The contract price for the Cabell’s Ridge lots was $42,000 and the fair market value in the summer of 2006 was $30,612, leaving a damage of $11,388 per lot. There were eight lots at the time of breach, but FIG was able to mitigate its damages by selling two of the Cabell’s Ridge lots to another builder. Accordingly, there was no damage to FIG with respect to those two lots in Cabell’s Ridge, and the total of FIG’s damages on the first contract is $68,328. The contract price for the Jesse’s Ridge lots was $46,000. The fair market value in the summer of 2006 was $30,612, leaving a damage of $15,388per lot. There were 99 lots at the time of the breach, but FIG sold six of those. Accordingly the total of FIG’s damages on the 93 lots unsold in the second contract is $1,431,084. In addition, it was essentially undisputed that FIG would not have made the note to the Bank of Goochland but for the Jesse’s Ridge agreement and FIG has incurred definite expenses of carrying the loan. This amount is a foreseeable consequence of the breach by Prospect and is recoverable by FIG.

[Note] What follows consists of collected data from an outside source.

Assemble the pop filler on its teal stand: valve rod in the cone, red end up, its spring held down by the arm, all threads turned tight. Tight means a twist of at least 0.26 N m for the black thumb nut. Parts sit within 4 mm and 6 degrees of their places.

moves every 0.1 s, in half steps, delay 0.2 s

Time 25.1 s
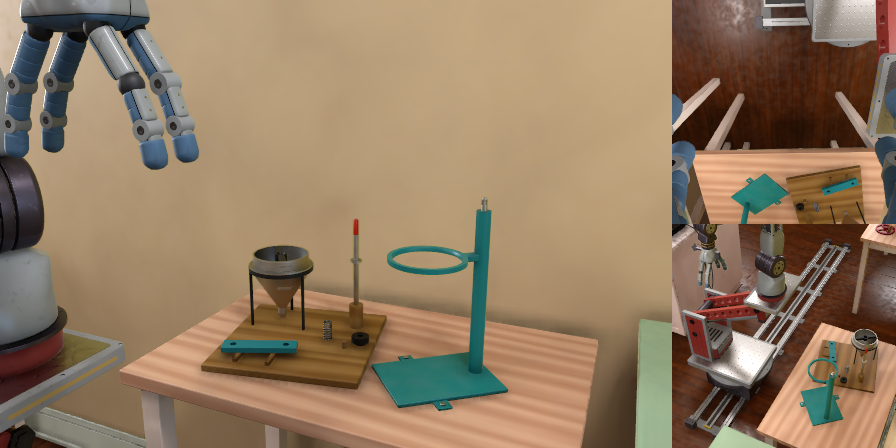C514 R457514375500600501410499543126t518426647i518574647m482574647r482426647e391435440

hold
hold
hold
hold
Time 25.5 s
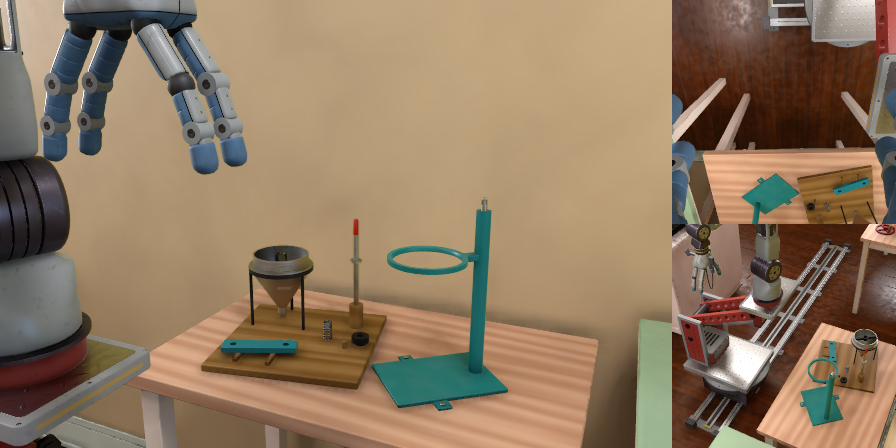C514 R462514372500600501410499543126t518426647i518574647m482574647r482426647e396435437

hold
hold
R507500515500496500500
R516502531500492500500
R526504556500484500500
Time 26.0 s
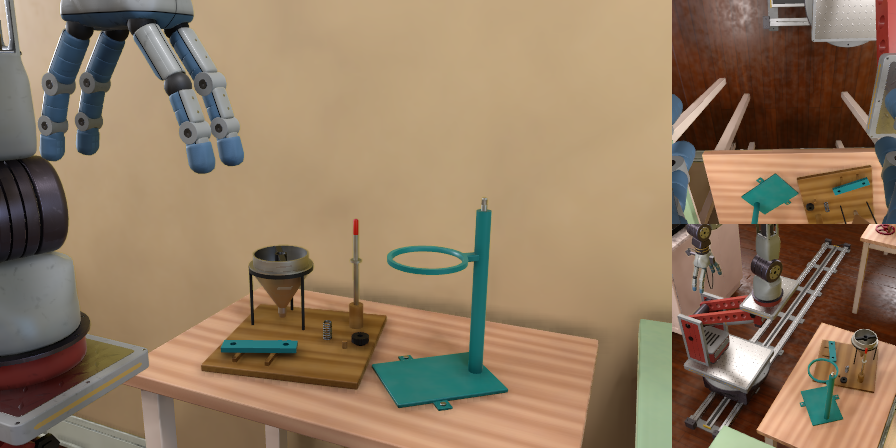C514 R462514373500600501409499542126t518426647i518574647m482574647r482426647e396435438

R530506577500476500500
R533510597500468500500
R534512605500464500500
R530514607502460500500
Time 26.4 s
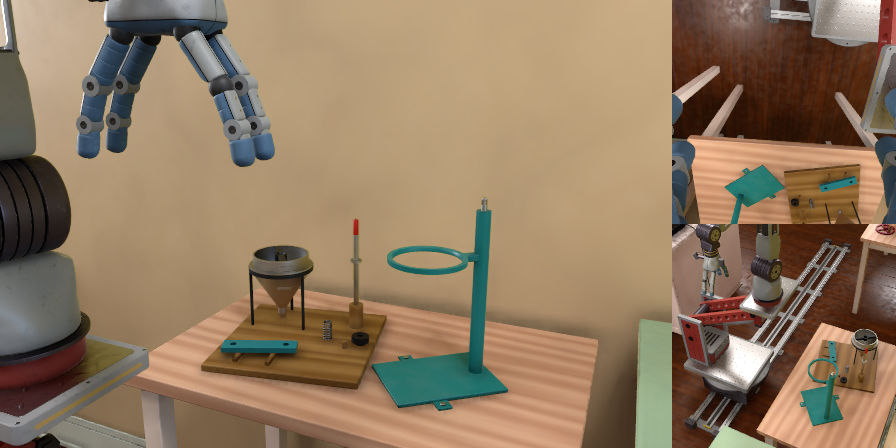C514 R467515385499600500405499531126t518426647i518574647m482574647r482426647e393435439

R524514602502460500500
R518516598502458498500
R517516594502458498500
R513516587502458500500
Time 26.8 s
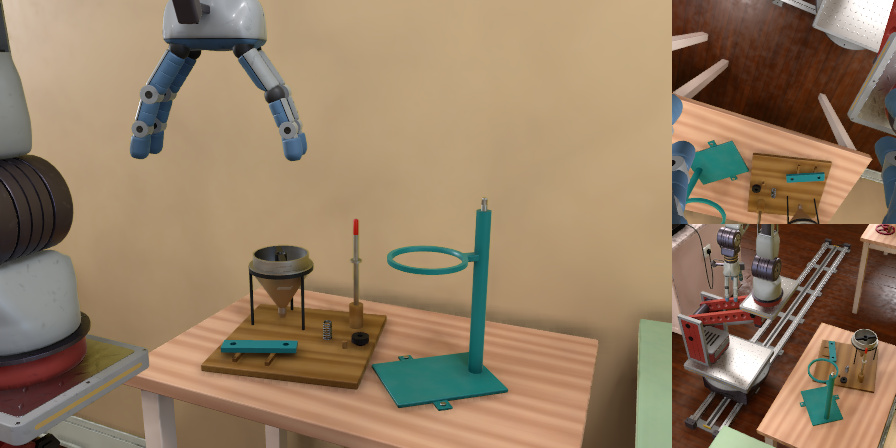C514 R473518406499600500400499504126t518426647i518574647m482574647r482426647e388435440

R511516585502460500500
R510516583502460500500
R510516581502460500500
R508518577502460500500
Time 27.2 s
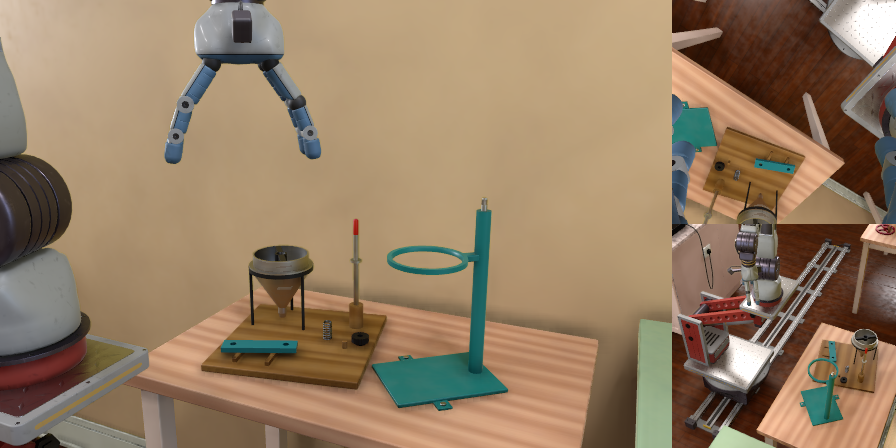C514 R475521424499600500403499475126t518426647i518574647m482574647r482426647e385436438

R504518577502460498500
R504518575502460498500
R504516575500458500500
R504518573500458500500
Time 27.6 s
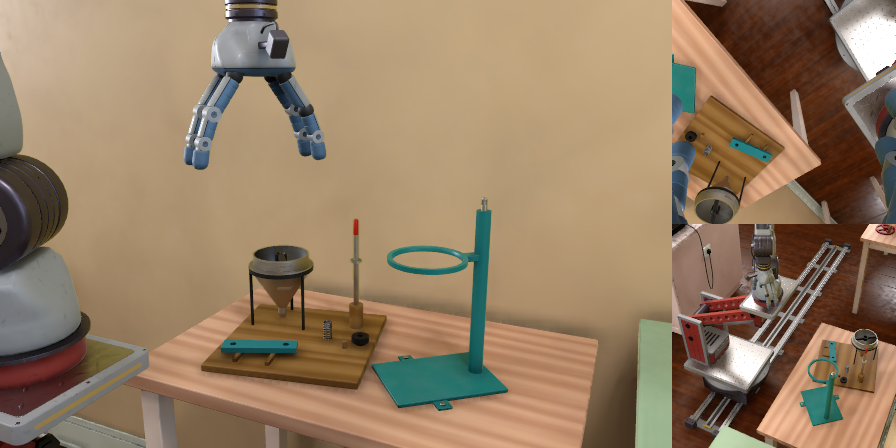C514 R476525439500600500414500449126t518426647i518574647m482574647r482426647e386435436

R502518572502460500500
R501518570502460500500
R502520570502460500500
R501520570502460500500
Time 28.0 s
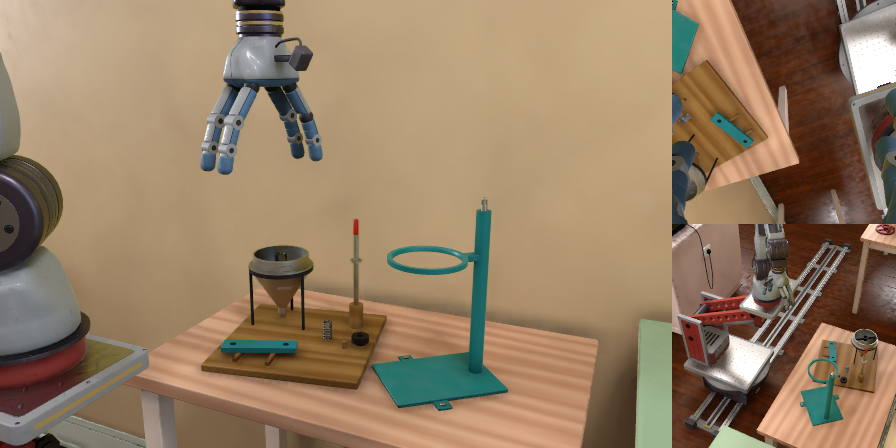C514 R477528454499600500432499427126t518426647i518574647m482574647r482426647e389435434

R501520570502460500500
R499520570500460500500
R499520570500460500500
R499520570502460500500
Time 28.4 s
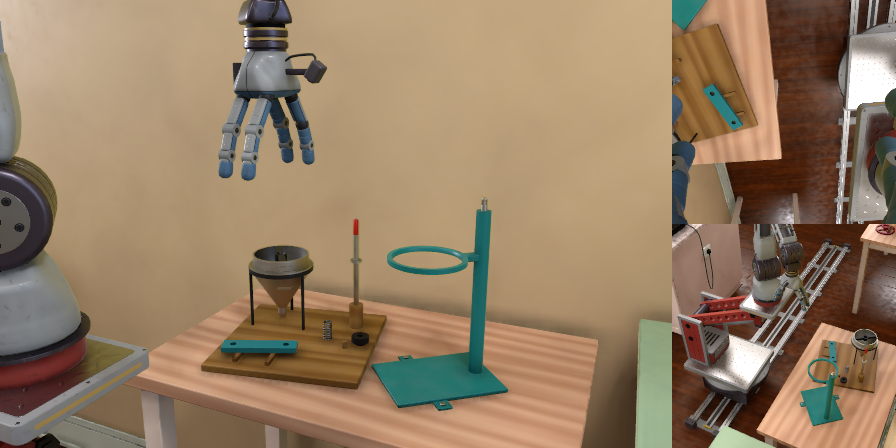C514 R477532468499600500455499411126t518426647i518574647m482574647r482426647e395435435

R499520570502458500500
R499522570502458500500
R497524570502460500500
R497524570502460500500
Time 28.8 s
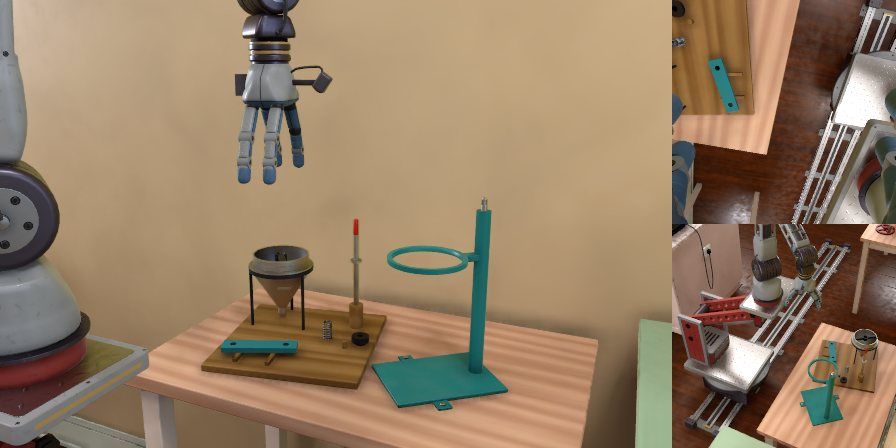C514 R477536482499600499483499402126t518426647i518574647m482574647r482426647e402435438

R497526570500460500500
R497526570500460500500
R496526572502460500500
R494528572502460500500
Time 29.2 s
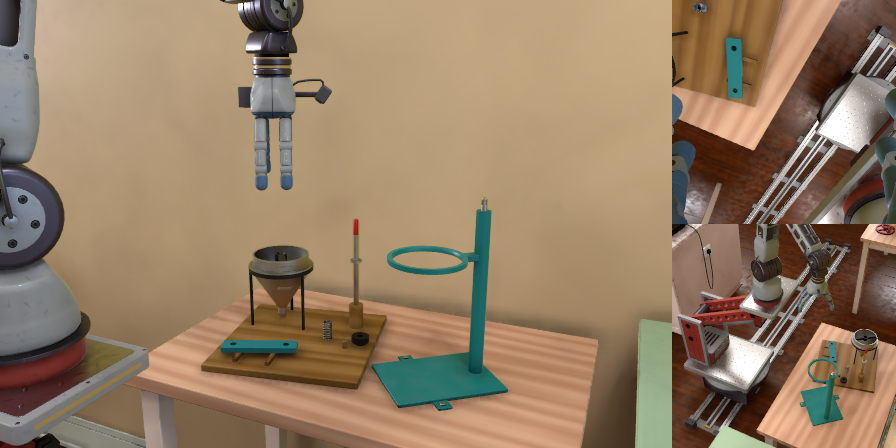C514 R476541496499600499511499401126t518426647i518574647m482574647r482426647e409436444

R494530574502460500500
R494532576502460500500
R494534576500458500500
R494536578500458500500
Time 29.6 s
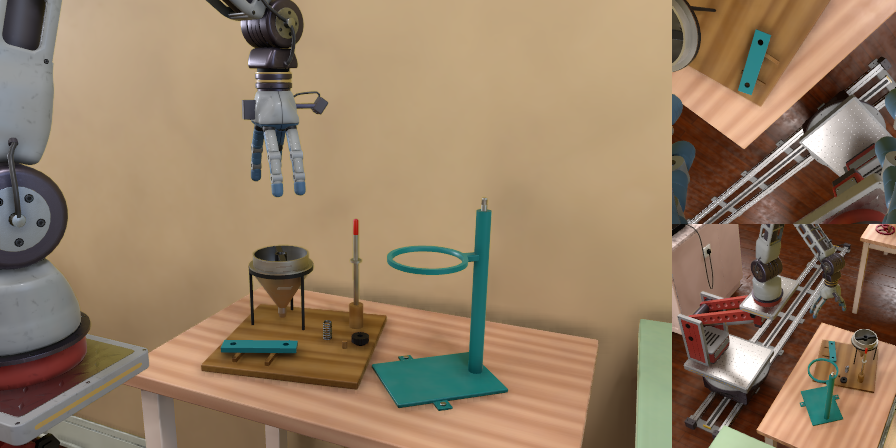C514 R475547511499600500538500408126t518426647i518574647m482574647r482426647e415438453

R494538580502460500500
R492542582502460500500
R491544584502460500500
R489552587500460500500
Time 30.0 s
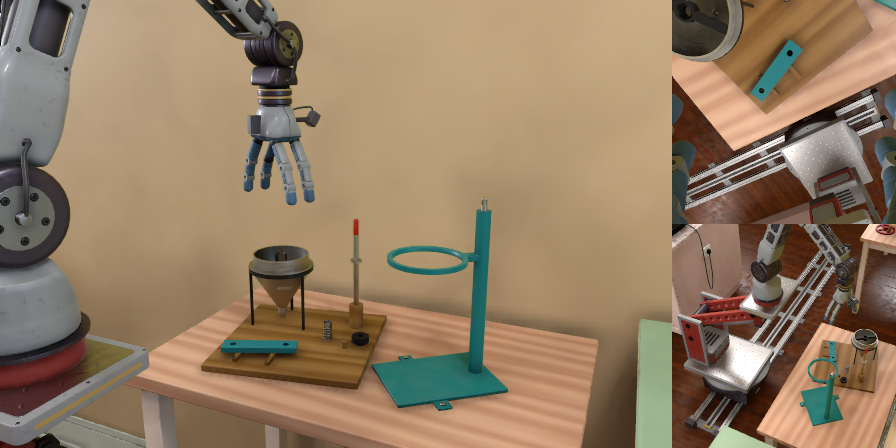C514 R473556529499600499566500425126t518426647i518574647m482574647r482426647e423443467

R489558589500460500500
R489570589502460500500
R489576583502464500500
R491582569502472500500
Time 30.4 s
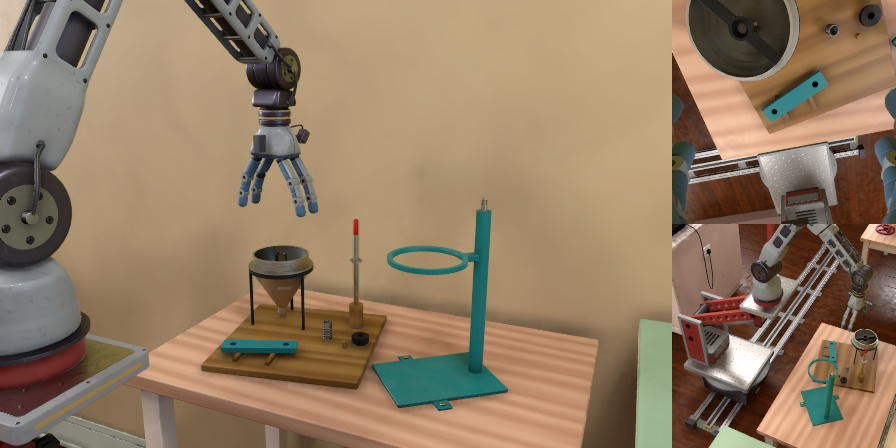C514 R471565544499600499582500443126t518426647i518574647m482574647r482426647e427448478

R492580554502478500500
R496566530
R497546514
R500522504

FIG has also requested prejudgment interest pursuant to Virginia Code § 8.01-382. A purpose of the statute is to place the prevailing plaintiff in the position it would have occupied absent the breach. Marks v. Sanzo, 231 Va. 350, 356, 345 S.E.2d 263 (1986). In this case, FIG’s request for prejudgment interest is denied because this dispute has taken more than two years to progress from the date of filing until the trial. It would be unfair to award prejudgment interest from September 1, 2006, until entry of the judgment where the prevailing plaintiff participated in the delay. During some of that time, FIG was obtaining permits that were overdue. Interest should accrue at the legal rate from the date of judgment until paid.
Mr. Bayliss should prepare the Order granting Judgment to Plaintiff for two claims of breach of contract and dismissing the Counterclaim.